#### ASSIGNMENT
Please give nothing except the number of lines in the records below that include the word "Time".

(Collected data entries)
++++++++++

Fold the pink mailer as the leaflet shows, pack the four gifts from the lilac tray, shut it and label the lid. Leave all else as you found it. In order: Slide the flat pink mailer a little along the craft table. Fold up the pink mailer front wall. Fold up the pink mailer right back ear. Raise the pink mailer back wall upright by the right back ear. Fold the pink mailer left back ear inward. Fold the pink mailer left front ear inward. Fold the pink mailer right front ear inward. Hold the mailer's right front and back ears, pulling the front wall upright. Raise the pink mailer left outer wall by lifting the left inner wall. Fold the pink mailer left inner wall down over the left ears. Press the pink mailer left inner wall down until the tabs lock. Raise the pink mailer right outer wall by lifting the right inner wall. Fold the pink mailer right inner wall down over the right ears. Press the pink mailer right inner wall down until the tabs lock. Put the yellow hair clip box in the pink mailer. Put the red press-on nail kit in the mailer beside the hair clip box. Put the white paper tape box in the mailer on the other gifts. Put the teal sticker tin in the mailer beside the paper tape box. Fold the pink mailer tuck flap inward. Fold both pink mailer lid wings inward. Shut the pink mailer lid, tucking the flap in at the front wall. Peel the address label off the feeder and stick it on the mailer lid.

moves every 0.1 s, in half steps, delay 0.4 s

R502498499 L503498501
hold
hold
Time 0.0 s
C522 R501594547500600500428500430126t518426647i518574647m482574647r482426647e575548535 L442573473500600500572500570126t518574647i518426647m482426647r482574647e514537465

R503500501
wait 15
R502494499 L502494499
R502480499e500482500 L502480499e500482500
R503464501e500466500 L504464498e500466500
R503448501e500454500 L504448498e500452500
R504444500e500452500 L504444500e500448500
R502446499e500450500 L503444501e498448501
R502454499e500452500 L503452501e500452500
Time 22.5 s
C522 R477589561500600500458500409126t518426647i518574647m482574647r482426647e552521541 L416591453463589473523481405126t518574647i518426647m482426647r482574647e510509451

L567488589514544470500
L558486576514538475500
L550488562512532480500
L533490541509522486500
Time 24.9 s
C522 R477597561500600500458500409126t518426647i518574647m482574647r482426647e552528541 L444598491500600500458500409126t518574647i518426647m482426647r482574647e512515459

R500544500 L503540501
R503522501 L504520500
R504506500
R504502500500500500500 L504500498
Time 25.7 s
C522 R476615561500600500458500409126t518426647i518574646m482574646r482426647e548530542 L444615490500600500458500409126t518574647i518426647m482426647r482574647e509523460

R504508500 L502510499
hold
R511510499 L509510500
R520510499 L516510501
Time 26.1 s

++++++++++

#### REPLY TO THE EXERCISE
5